Answer :
Let's solve each logarithmic equation one by one:
(a) [tex]\log_5(m-4) = \log_5(9)[/tex]
Since the logarithms on both sides have the same base, we can equate the arguments:
[tex]m - 4 = 9[/tex]
[tex]m = 13[/tex]
(b) [tex]\log(x) + \log(x+6)[/tex]
This expression can be combined using the logarithm property: [tex]\log(a) + \log(b) = \log(ab)[/tex]:
[tex]\log(x(x+6)) = \log(x^2 + 6x)[/tex]
There isn't an equation provided to solve here.
(c) [tex]\log_8(z+3) = \log_8(5)[/tex]
Since the logarithms on both sides have the same base, we can equate the arguments:
[tex]z + 3 = 5[/tex]
[tex]z = 2[/tex]
(d) [tex]\log_3(2x) - \log_3(x-14) = 2[/tex]
We can use the logarithm property: [tex]\log_b(a) - \log_b(b) = \log_b(\frac{a}{b})[/tex]:
[tex]\log_3 \left( \frac{2x}{x-14} \right) = 2[/tex]
By converting the logarithm to an exponential equation:
[tex]\frac{2x}{x-14} = 3^2[/tex]
[tex]\frac{2x}{x-14} = 9[/tex]
Cross-multiply to solve for [tex]x[/tex]:
[tex]2x = 9(x - 14)[/tex]
[tex]2x = 9x - 126[/tex]
[tex]7x = 126[/tex]
[tex]x = 18[/tex]
(e) [tex]\log_3(x) + \log_3(2x+5) = \log_3(12)[/tex]
Combine the logarithms on the left:
[tex]\log_3(x(2x+5)) = \log_3(12)[/tex]
[tex]\log_3(2x^2 + 5x) = \log_3(12)[/tex]
Equate the arguments:
[tex]2x^2 + 5x = 12[/tex]
[tex]2x^2 + 5x - 12 = 0[/tex]
Solve this quadratic equation by factoring or using the quadratic formula.

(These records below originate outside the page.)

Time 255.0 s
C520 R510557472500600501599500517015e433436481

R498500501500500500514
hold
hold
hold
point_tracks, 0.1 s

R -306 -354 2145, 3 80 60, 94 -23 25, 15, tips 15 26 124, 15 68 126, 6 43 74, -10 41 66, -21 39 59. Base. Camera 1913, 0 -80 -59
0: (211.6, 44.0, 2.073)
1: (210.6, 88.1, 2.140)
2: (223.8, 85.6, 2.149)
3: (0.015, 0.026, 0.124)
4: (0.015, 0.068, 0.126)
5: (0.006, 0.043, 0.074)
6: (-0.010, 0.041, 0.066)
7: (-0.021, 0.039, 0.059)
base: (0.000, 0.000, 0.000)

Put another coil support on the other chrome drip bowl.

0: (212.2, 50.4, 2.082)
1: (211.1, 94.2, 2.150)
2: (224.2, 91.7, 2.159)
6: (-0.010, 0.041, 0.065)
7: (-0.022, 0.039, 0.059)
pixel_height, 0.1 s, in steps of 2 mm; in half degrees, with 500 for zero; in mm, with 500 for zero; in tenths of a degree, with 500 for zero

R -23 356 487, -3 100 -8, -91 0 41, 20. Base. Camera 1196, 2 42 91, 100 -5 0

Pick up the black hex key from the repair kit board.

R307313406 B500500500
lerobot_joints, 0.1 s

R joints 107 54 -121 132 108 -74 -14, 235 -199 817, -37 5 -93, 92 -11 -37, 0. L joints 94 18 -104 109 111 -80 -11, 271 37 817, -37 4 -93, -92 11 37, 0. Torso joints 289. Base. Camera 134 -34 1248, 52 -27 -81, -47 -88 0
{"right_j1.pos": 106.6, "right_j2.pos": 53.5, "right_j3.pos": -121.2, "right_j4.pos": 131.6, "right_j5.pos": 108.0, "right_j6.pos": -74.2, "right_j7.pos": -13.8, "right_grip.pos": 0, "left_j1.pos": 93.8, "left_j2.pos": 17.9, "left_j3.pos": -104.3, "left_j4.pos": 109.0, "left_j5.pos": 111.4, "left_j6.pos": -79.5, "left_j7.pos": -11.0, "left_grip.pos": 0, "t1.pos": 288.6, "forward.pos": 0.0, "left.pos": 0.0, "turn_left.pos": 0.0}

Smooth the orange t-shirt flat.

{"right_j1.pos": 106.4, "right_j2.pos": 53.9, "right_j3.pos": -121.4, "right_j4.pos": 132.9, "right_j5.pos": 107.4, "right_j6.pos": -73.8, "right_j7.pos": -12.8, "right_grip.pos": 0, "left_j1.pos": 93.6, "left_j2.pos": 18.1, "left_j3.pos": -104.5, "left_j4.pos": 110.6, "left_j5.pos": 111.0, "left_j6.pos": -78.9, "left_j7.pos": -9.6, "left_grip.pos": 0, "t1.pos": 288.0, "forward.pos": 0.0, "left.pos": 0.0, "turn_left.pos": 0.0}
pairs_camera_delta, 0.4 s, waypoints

(f) [tex]\log_5(84) - \log_5(3y-4) = \log_5(2)[/tex]
Combine using the property [tex]\log_b(a) - \log_b(b) = \log_b(\frac{a}{b})[/tex]:
[tex]\log_5 \left( \frac{84}{3y-4} \right) = \log_5(2)[/tex]
Equate the arguments:
[tex]\frac{84}{3y-4} = 2[/tex]
Cross-multiply and solve for [tex]y[/tex]:
[tex]84 = 2(3y-4)[/tex]
[tex]84 = 6y - 8[/tex]
[tex]92 = 6y[/tex]
[tex]y = \frac{92}{6}[/tex]
[tex]y = \frac{46}{3}[/tex]
(g) [tex]\log_9(r) + \log_9(r+7) = \log_9(18)[/tex]
Combine the logarithms:
[tex]\log_9(r(r+7)) = \log_9(18)[/tex]
[tex]\log_9(r^2 + 7r) = \log_9(18)[/tex]
Equate the arguments:
[tex]r^2 + 7r = 18[/tex]
[tex]r^2 + 7r - 18 = 0[/tex]
Solve this quadratic equation [tex](r - 2)(r + 9) = 0[/tex]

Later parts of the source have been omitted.